Boulos defende urgência na PEC do fim da escala 6×1

O ministro da Secretaria-Geral da Presidência da República, Guilherme Boulos, afirmou que a PEC (Proposta de Emenda à Constituição) que prevê o fim da escala 6×1 deve ser tratada com urgência na Câmara dos Deputados. A declaração reforça o posicionamento já apresentado pelo líder do PT na Câmara, Lindbergh Farias (RJ), de que o Governo Federal pretende encaminhar a matéria ao Congresso em regime de urgência.

Durante encontro com trabalhadores do comércio de Campo Grande, realizado no Seccg (Sindicato dos Empregados no Comércio de Campo Grande), Boulos destacou os principais pontos da PEC nº 148/2015. Segundo o ministro, a proposta deve entrar em discussão ainda neste semestre.

Aos trabalhadores, ele detalhou os três pilares centrais da PEC: a adoção do limite máximo de cinco dias de trabalho para dois de descanso; a redução da jornada semanal para 40 horas; e a garantia de manutenção integral dos salários.

Com 91 anos de existência, o Seccg reúne mais de 40 mil profissionais filiados. O presidente do sindicato, Carlos Santos, afirmou que a categoria está unida em defesa do fim da escala 6×1.
“Defendemos que a redução da jornada proporciona mais qualidade de vida ao empregado, fortalece o convívio familiar e amplia as oportunidades de qualificação profissional”, afirmou. Para ele, a pauta em debate no Congresso é “histórica” e dialoga com as necessidades da sociedade moderna.

Tramitação e urgência

No encontro, Boulos explicou que, caso a proposta tramite em regime de urgência, o Congresso Nacional terá prazo de até 60 dias para deliberar sobre o texto. No entanto, alertou para o risco de travamento da pauta legislativa.

O ministro também ressaltou a importância do apoio dos sindicatos ao projeto. Representantes do Seccg destacaram que a entidade “sempre esteve na linha de frente na defesa dos comerciários” e seguirá atuando para garantir avanços que promovam dignidade, equilíbrio social e melhores condições de trabalho para milhares de famílias em Campo Grande.

Fim da escala 6×1

Antes do recesso parlamentar, a CCJ (Comissão de Constituição e Justiça) do Senado aprovou proposta que reduz de forma progressiva a jornada máxima semanal de trabalho no país até o limite de 36 horas, assegurando dois dias de descanso remunerado, preferencialmente aos sábados e domingos.

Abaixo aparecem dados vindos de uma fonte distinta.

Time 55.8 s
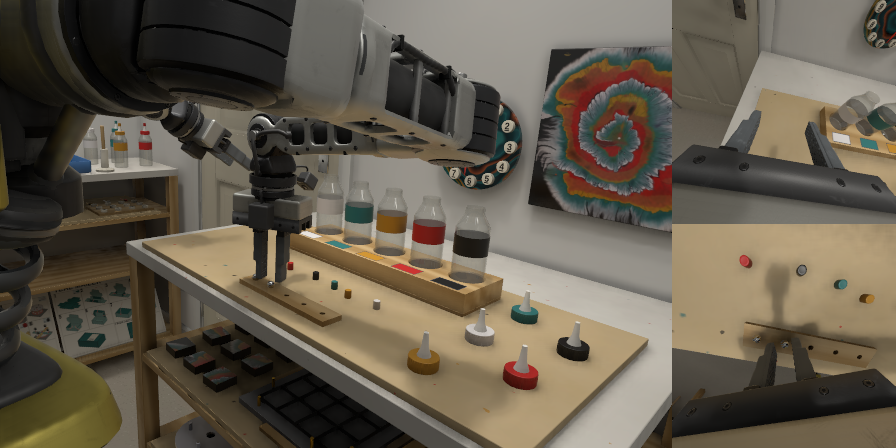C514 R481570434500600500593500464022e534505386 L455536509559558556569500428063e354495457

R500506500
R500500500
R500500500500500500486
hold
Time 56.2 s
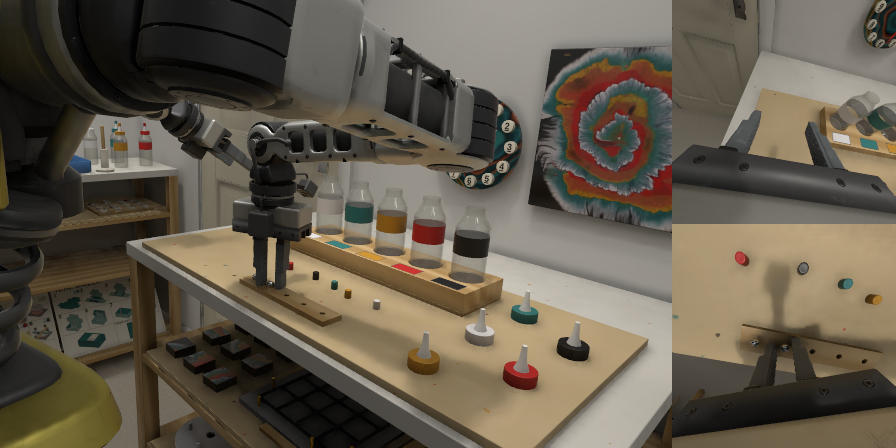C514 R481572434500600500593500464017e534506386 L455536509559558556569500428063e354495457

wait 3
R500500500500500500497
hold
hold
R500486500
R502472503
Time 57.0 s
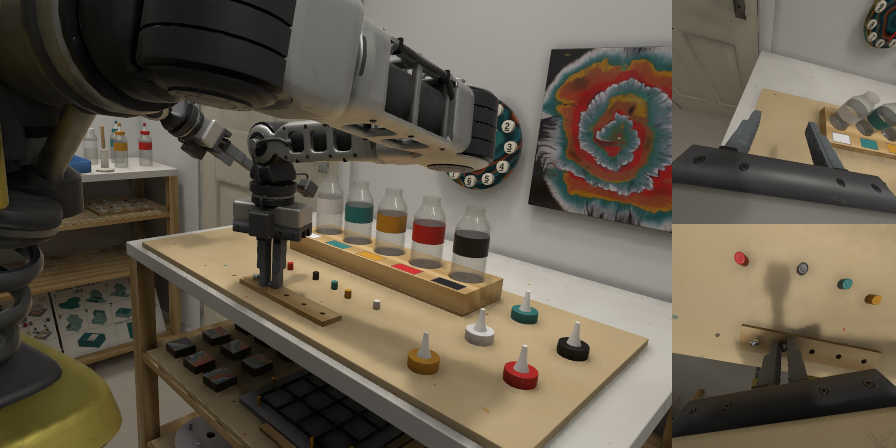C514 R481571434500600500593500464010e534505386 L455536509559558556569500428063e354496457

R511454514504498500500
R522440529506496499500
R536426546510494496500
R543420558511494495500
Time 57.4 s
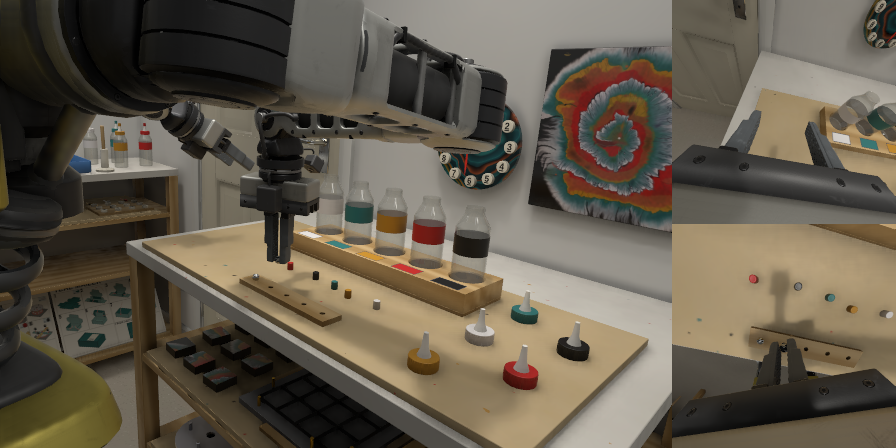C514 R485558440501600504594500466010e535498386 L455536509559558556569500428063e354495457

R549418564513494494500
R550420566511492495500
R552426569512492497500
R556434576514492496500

Pelo texto da PEC nº 148/2015, a transição ocorrerá ao longo de quatro anos: no primeiro ano após a promulgação, a jornada cai de 44 para 40 horas semanais; posteriormente, haverá redução de uma hora por ano, até alcançar 36 horas. A jornada diária permanece limitada a oito horas, com preservação dos acordos de compensação definidos em negociação coletiva, sem qualquer redução salarial.

Com a aprovação na CCJ, a proposta segue agora para análise do Plenário do Senado, em dois turnos. Se aprovada, será encaminhada à Câmara dos Deputados.